Supernematic

TL;DR

This paper introduces a new quantum phase called supernematic, where a global conserved quantity is enforced by geometric constraints, leading to a phase that breaks rotational symmetry without superfluidity or topological order.

Contribution

It demonstrates a mechanism linking microscopic geometry to a macroscopically phase-coherent state via a non-perturbative tiling invariant in a frustrated bosonic system.

Findings

Identification of a supernematic phase with broken rotational symmetry

Protection of a global quantum number through geometric constraints

Spontaneous symmetry breaking driven by quantum fluctuations

Abstract

Quantum theory of geometrically frustrated systems is usually approached as a gauge theory where the local conservation law becomes the Gauss law.
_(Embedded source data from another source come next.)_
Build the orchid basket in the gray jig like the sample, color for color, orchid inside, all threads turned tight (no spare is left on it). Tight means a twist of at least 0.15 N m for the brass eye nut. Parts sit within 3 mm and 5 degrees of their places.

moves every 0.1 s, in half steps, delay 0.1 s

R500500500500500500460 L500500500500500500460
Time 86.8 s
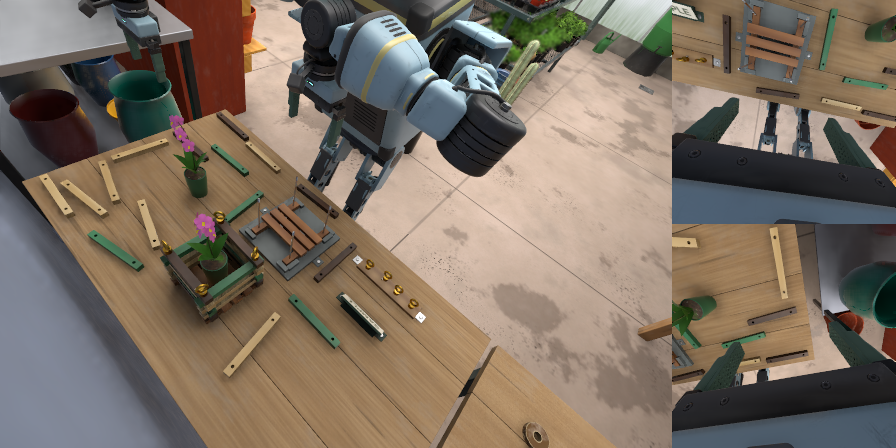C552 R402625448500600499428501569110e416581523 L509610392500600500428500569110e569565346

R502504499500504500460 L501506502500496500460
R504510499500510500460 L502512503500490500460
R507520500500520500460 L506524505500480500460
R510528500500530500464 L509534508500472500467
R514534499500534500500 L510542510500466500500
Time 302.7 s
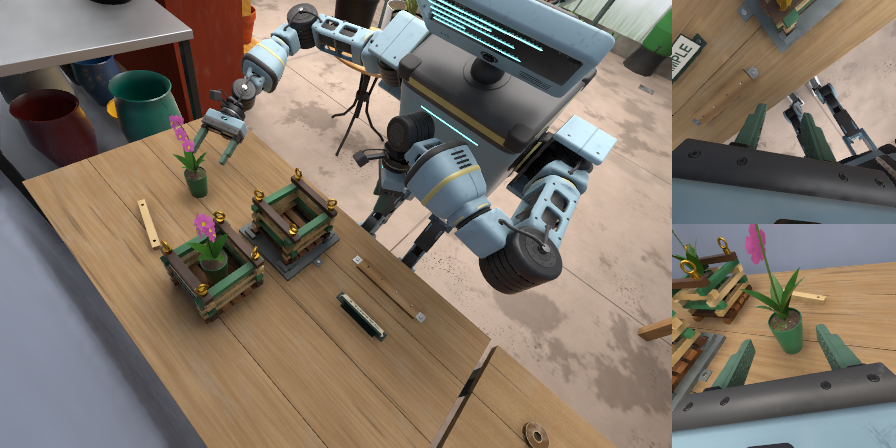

Here we show that it can do something fundamentally different: enforce a global conserved quantity via a non-perturbative tiling invariant, rigorously linking microscopic geometry to a new macroscopically phase-coherent state. In a frustrated bosonic model on the honeycomb lattice in the cluster-charging regime at fractional filling, this mechanism protects a conserved global quantum number, the sublattice polarization $\tilde{N} = N_A - N_B$. Quantum fluctuation drives the spontaneous symmetry breaking of this global U(1) symmetry to result in a supernematic (SN) phase -- an incompressible yet phase-coherent quantum state that breaks rotational symmetry without forming a superfluid or realizing topological order. This establishes a route to a novel quantum many-body state driven by combinatorial constraints.